Broken Aid and the Struggle for Dignity
In the face of overwhelming need, the performance of international humanitarian organisations has been disappointing. ‘They still don’t understand what people need and how to deliver it,’ said Latifi, expressing particular frustration with the International Organization for Migration (IOM), which offers just 2,000 Afghanis (about $25) per returnee—a token sum insufficient to cover food, transport, or accommodation.
The chaos is not without irony. Despite being overstretched and under sanctions, local actors and private citizens often fill gaps left by the international community. Celebrities like cricket star Mohammad Nabi and influencers such as Khyber Khaan have raised hundreds of thousands of dollars through private campaigns. ‘It gives me hope,’ Latifi said, ‘that ordinary Afghans still care more than the people paid to do this work.’
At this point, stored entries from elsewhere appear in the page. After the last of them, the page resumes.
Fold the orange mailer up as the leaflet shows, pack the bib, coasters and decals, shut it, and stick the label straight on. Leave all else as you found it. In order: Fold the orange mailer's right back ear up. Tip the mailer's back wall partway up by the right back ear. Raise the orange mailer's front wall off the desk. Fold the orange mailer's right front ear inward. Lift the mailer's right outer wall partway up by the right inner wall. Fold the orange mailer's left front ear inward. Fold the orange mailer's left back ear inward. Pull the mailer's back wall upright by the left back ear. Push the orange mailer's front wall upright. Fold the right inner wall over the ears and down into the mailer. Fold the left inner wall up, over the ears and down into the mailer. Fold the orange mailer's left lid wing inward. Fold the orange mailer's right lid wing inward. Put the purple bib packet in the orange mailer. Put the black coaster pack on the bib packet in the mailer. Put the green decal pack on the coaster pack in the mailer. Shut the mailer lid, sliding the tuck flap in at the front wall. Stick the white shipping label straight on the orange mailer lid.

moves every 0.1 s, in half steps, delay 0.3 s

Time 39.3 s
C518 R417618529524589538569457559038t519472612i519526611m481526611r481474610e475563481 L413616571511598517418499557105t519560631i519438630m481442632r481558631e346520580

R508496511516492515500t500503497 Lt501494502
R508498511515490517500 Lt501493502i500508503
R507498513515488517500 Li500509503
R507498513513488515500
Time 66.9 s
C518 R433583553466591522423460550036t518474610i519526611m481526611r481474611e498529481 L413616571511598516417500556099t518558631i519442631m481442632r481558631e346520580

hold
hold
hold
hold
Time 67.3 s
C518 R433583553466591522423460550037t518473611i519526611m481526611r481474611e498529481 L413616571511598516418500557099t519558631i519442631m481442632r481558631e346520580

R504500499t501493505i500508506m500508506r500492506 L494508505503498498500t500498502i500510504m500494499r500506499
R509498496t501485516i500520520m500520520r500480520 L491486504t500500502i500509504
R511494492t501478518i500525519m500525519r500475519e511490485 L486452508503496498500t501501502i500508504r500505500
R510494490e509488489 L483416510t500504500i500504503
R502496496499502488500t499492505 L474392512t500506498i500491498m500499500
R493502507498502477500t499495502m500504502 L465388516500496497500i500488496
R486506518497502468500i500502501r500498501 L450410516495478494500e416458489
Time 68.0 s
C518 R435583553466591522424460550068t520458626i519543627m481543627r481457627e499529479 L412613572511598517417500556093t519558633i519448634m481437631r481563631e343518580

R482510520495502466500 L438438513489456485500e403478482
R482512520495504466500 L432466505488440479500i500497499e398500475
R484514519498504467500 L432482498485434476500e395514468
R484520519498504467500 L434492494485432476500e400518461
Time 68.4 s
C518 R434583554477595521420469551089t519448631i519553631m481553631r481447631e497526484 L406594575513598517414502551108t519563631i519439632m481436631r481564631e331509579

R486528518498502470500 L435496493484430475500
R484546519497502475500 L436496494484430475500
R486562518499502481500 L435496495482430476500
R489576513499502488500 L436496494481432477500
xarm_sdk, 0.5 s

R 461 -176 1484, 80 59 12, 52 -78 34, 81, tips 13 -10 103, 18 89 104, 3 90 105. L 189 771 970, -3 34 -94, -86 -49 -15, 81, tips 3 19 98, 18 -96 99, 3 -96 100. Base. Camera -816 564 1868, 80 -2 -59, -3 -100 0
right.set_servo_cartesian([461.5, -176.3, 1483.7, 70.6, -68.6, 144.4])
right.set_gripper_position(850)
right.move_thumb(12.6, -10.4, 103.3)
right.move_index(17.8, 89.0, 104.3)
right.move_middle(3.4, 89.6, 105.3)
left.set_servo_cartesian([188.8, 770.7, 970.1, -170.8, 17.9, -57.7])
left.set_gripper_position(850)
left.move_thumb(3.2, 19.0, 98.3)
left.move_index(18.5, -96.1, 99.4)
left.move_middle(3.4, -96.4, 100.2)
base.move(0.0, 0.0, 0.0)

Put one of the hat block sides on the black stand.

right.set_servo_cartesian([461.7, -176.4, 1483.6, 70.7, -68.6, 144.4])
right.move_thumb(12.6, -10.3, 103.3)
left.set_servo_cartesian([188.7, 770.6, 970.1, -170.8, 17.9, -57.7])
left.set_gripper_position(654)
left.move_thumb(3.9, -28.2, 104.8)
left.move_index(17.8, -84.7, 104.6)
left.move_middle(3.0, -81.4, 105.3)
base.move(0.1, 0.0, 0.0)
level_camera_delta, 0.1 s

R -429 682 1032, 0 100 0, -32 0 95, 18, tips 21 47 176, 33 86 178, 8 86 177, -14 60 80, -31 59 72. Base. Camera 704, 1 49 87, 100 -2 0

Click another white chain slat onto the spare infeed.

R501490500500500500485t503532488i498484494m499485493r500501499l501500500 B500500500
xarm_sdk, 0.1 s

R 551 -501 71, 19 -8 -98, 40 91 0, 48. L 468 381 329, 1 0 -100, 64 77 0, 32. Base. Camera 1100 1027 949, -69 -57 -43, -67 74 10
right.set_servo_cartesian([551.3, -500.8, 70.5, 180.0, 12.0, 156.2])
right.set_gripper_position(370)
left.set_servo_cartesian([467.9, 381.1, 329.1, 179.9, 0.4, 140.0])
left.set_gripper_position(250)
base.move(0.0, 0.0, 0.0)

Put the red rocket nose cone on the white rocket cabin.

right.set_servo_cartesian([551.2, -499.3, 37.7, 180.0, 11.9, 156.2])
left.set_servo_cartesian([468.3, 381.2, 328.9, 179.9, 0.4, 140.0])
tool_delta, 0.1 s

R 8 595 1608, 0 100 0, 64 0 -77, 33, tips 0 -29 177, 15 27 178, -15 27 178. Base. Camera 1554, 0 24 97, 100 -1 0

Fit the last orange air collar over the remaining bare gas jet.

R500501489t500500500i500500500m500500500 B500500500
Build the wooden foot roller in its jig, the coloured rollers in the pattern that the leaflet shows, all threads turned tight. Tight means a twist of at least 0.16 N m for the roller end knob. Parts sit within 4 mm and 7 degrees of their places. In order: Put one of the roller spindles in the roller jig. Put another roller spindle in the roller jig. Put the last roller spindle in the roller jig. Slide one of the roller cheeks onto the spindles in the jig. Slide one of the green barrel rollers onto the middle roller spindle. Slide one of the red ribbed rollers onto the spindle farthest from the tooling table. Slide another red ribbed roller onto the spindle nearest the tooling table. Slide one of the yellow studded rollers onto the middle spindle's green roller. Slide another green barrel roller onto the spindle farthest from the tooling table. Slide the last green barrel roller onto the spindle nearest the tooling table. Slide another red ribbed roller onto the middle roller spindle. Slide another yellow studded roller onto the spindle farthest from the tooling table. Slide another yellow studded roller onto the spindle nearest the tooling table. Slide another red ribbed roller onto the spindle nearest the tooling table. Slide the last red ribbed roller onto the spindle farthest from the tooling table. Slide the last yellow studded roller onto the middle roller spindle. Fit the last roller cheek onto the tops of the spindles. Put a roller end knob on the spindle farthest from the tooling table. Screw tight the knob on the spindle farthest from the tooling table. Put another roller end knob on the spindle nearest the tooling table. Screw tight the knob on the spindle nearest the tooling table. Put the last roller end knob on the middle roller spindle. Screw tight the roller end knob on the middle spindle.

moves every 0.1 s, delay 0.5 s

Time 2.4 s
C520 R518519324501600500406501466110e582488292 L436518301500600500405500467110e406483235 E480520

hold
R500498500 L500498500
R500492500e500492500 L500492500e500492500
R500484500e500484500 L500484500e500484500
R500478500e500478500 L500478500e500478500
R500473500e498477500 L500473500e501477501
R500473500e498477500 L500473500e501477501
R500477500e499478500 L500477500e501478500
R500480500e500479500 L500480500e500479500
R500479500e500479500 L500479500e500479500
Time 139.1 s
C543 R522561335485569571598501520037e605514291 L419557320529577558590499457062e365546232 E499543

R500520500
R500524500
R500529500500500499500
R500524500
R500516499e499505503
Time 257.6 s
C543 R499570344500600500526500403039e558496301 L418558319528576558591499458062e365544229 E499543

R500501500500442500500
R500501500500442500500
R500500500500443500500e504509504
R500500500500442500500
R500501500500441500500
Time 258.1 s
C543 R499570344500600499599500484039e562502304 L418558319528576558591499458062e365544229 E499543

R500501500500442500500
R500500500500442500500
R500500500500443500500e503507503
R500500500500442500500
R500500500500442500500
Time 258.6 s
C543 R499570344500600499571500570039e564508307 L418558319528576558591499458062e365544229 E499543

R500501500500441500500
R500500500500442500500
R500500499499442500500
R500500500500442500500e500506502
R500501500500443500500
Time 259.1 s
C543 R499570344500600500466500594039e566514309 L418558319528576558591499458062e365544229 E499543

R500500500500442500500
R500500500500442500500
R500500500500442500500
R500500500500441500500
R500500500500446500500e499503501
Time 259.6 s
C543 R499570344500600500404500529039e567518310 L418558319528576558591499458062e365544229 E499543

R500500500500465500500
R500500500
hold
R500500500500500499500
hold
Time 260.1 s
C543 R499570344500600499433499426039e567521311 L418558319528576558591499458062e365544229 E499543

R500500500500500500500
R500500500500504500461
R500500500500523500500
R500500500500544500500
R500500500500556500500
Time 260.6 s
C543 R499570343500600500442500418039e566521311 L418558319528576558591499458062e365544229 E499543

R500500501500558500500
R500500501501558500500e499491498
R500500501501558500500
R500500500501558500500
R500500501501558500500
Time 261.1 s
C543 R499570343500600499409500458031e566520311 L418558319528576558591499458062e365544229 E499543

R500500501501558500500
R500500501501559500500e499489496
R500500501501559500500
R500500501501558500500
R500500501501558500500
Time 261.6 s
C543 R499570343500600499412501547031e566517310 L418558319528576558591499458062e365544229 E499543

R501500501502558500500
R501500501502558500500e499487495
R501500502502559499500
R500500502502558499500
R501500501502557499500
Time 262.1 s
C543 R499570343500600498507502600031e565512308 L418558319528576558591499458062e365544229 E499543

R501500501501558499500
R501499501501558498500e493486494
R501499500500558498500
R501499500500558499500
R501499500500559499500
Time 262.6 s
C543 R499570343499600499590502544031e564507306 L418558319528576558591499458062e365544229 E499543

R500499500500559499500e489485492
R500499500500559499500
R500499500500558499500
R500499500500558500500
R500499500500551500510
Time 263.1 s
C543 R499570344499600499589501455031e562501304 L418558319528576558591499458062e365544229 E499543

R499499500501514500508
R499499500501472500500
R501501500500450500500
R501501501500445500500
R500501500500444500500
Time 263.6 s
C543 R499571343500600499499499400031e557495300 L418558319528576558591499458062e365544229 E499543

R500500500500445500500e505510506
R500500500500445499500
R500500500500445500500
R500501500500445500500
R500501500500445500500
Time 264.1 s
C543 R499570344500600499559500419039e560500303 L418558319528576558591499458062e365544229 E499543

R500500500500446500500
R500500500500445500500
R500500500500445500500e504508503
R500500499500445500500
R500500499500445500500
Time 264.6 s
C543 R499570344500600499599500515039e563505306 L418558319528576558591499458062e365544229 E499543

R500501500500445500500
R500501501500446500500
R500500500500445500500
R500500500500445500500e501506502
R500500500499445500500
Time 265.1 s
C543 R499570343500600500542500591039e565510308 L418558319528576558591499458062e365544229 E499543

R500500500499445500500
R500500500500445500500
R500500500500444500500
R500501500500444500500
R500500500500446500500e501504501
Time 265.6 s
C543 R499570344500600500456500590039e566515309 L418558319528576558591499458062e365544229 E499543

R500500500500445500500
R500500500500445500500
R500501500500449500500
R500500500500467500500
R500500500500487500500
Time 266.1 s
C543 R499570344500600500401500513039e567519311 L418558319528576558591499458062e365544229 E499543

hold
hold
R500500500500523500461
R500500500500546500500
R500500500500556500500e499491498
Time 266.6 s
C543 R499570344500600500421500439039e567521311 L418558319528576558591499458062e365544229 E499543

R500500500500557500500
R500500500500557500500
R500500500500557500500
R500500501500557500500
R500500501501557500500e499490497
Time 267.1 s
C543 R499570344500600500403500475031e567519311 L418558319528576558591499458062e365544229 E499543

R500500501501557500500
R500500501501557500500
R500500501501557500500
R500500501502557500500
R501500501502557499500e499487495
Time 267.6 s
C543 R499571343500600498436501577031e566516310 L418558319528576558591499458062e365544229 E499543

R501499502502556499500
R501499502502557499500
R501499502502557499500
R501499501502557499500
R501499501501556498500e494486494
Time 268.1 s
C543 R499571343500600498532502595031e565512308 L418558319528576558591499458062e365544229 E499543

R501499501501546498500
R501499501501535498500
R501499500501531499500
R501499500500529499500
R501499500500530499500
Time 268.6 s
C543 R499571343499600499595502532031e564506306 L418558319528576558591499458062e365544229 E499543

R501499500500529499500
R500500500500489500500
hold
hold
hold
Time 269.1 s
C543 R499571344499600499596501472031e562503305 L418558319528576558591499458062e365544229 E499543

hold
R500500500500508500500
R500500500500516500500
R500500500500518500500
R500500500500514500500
A Crisis Manufactured by Policy
The crisis is not simply a humanitarian one. It is political. Paykhar and Latifi agree that sanctions, banking restrictions, and asset seizures have gutted Afghanistan’s economic potential, leading to the outflow of labourers and professionals alike. ‘If the world wants fewer Afghan refugees, it must stop creating the conditions that produce them,’ Paykhar observed.
Moreover, the inconsistency of the West has been glaring. After 2021, European governments made lofty promises to host Afghan evacuees. But as the media spotlight faded, so did their commitment. Latifi noted that EU officials now openly discuss plans to deport Afghans. ‘You want to deport people,’ he said, ‘but you won’t fund any programme that would give them a job if they go back. That’s not policy—that’s abdication.’
Stateless and Voiceless
In a world increasingly gripped by xenophobic nationalism, Afghans have become global scapegoats. From Iran to Turkey, from the United States to the Netherlands, the refugee has become a political piñata. Right-wing influencers in the West have even cited Pakistan’s deportations as a model for their own immigration crackdowns.
Latifi warned of the psychological toll this has taken on Afghan communities. Many fear that their children’s futures are being extinguished by structural indifference. Schools in Iran refused to enrol Afghan children. Banks rejected them. Entire parks and neighbourhoods were declared off-limits. And when they return, they are met with suspicion and silence.
Afghanistan Needs Its Diaspora—And Its Dignity
Despite the bleakness, Latifi remains convinced that a solution is possible—but only if Afghans themselves lead the conversation. Both he and Paykhar argue that the diaspora has a critical role to play, not merely as remittance-senders, but as a political force capable of advocating for humane policies.
‘We lack a unified voice,’ Paykhar lamented. ‘We need to collectively say that economic sabotage of Afghanistan hurts everyone—our neighbours, Europe, and us.’
In the absence of state capacity and international aid, it is civil society and Afghan solidarity that must step in. The alternative is a generation consigned to borderlands, living in limbo, punished for their place of birth.